Apart from a bit of noise at very low and very high elevations, the bias doesn't seem to correlate much to lake elevation. There aren't many lakes at those extremal elevations, especially in the validation set (see second histogram below), so I wouldn't put too much stock into the behaviors of metrics at elevations below 100 m or above 600 m.

Here's the number of observations in the training set by elevation.

And here's the number of observations in the validation set.

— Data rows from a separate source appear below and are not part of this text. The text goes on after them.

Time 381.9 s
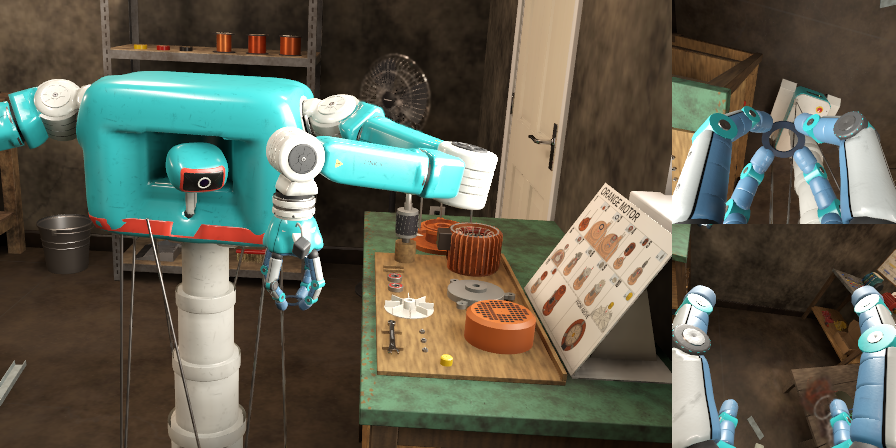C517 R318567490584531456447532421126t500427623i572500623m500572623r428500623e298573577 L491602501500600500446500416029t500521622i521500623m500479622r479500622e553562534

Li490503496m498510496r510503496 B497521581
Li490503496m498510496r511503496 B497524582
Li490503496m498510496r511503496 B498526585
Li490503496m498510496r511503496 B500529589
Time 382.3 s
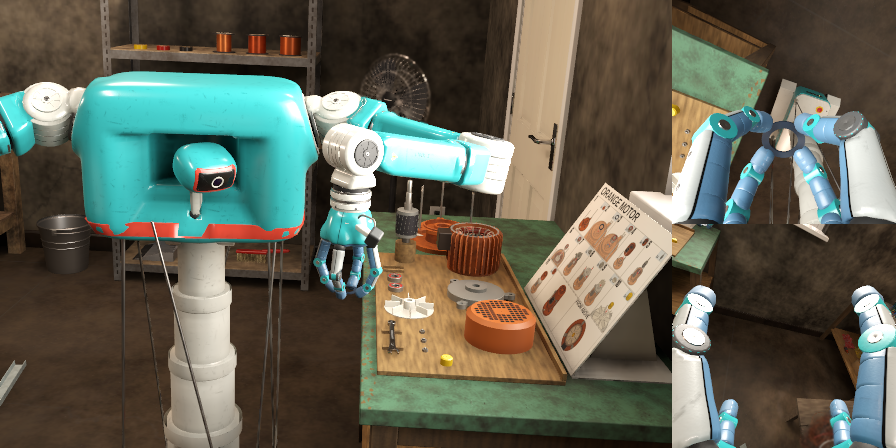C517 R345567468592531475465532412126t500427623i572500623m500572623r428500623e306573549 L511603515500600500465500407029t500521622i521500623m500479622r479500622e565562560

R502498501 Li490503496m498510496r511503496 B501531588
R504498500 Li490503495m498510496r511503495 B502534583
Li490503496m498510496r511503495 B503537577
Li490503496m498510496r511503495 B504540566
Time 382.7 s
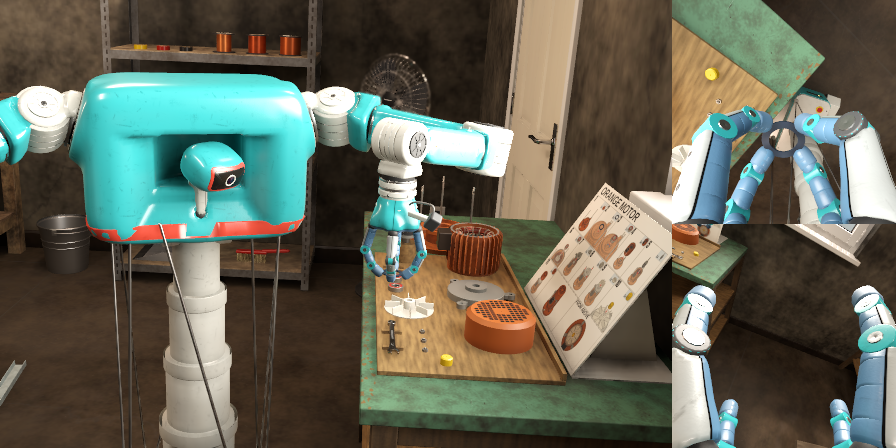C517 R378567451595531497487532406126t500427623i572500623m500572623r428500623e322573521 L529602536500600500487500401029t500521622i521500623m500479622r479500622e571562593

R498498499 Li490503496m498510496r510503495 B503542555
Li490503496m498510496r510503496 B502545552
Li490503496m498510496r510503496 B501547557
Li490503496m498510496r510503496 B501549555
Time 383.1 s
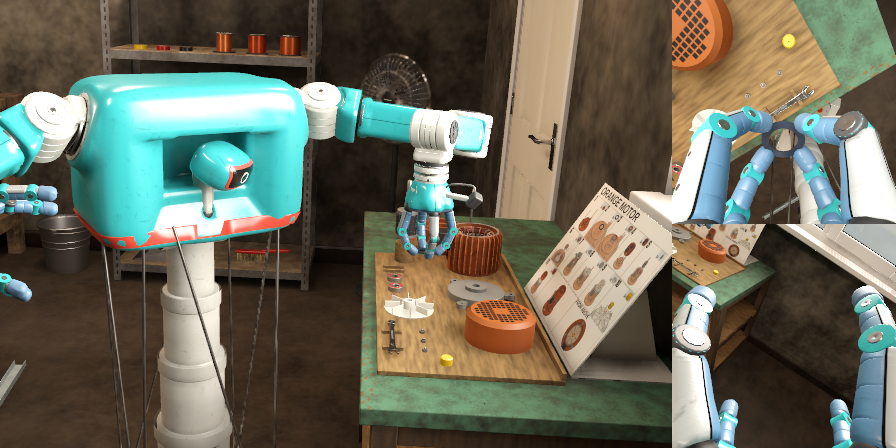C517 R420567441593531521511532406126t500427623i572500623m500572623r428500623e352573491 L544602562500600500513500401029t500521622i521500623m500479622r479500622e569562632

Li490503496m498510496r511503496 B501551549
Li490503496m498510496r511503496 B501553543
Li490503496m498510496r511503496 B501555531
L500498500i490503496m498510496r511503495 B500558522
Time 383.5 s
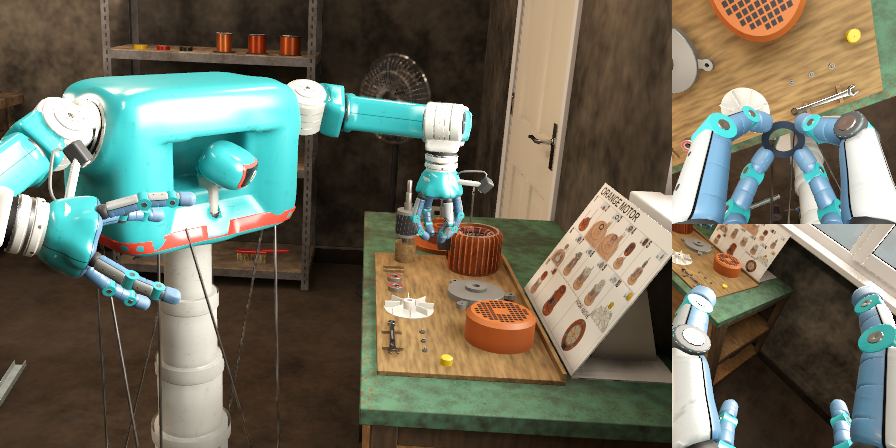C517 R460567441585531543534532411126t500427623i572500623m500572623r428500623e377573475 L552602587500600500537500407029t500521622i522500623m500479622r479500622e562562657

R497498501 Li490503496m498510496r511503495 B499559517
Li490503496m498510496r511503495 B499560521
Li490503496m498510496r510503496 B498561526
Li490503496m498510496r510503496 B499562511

There are very few observations in the validation set below 100 m or above 600 m, so the metrics at those elevations are evaluated on a small number of residuals.

By season

Now, let's take a closer look at model predictions during the summer and winter. These plots aren't made automatically by the pipeline, so they'll require custom code.

import numpy as np
import pandas as pd
import matplotlib.pyplot as plt
import seaborn as sns
  
import sys
sys.path.insert(1, '5_visualize/src')
from plot_metrics import load_predictions, rms

# Plot settings
sns.set(rc={'figure.figsize':(11,8)})

# Choose a model to plot
data_source = 'model_prep'
run_id = 'initial'
model_id = 'local_a'
dataset = 'valid'

predictions_filepath = f"4_evaluate/out/{data_source}/{run_id}/{model_id}/interpolated_predictions_{dataset}.csv"
predictions_train_filepath = f"4_evaluate/out/{data_source}/{run_id}/{model_id}/interpolated_predictions_train.csv"

# Load predictions
predictions_valid_filepath = '4_evaluate/out/model_prep/initial/local_a/interpolated_predictions_valid.csv'
pv = load_predictions(predictions_filepath, doy_bin_width=5)

Predicted vs actual scatter plots

There are too many observations for one scatterplot. Let's plot a random sample of them instead.

import random

def scatter_random(df, n_samples, x='temp', y='predicted_temperature_obs_depth', alpha=0.05):
    plot_idx = random.sample(range(df.shape[0]), n_samples)
    df_plot = df.iloc[plot_idx]
    min_val = df_plot.loc[:, [x, y]].min().min()
    max_val = df_plot.loc[:, [x, y]].max().max()
    sns.scatterplot(df.iloc[plot_idx], x=x, y=y, alpha=alpha)
    plt.plot([min_val, max_val], [min_val, max_val], color='black')
    plt.show()

# Of the 498,892 samples in the validation set, plot 10,000 of them
scatter_random(pv, 10000)

On these plots, observed temperatures are on the x axis and temperatures predicted by the LSTM are on the y axis. Two things stand out to me. First, predictions look closest to observations at high temperatures (>25 °C), and furthest at intermediate temperatures (~15 °C). Second, temperatures below 4 °C are rarely confused with temperatures above 4 °C. This is probably a result of the distribution of the data: water is most dense at 4 °C, so either the temperatures in a lake are all less than 4 or greater than 4 at any given time.

Plot by time period

We can focus in on predictions made during summer and winter only.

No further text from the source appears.